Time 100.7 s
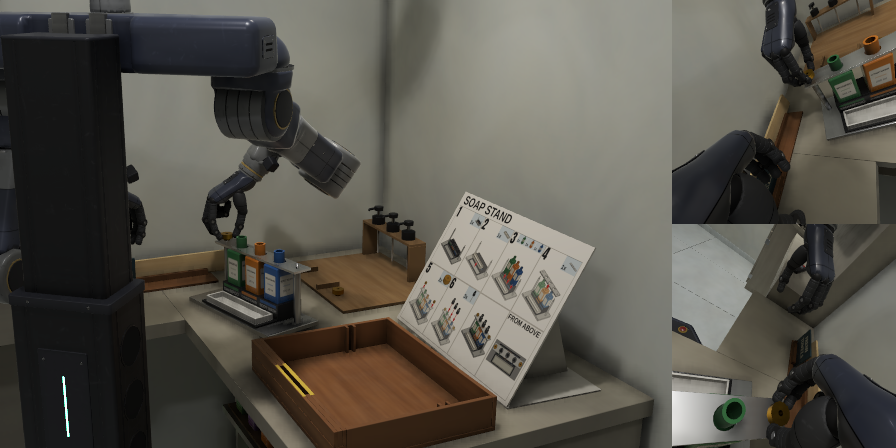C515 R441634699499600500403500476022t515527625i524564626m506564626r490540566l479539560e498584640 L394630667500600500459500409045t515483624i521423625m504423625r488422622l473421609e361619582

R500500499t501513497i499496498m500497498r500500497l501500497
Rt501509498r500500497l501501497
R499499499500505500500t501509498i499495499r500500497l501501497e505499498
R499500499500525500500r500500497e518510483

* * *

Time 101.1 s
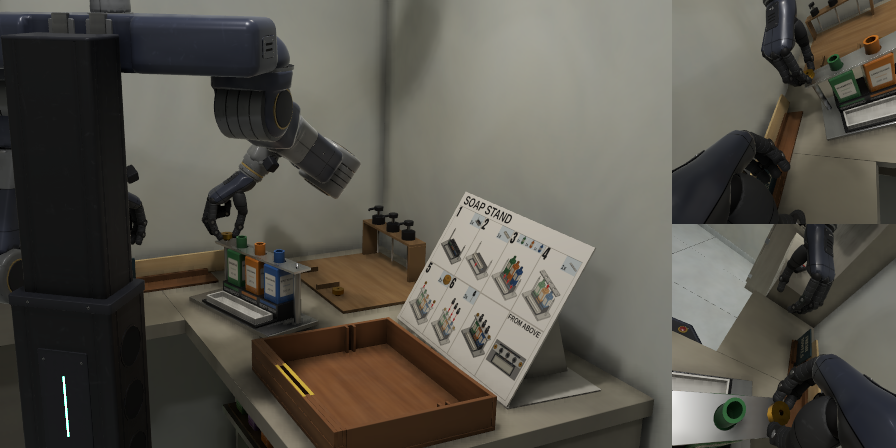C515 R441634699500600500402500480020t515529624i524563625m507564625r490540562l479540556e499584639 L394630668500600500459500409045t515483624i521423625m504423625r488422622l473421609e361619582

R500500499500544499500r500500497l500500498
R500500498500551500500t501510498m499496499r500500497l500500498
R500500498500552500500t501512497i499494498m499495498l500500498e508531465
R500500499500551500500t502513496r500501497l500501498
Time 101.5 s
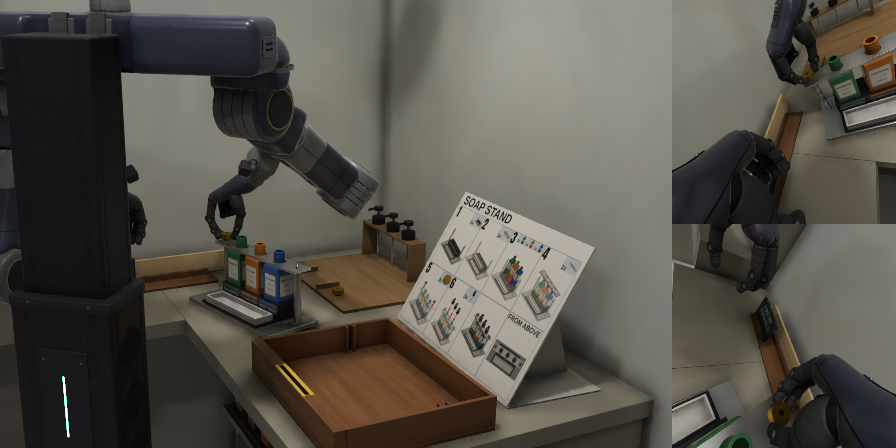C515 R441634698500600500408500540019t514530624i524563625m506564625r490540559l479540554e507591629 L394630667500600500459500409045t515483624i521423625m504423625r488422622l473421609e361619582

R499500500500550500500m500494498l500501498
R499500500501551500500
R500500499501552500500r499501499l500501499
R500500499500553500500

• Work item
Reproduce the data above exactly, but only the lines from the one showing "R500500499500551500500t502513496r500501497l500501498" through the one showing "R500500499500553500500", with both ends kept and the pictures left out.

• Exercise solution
R500500499500551500500t502513496r500501497l500501498
Time 101.5 s
C515 R441634698500600500408500540019t514530624i524563625m506564625r490540559l479540554e507591629 L394630667500600500459500409045t515483624i521423625m504423625r488422622l473421609e361619582

R499500500500550500500m500494498l500501498
R499500500501551500500
R500500499501552500500r499501499l500501499
R500500499500553500500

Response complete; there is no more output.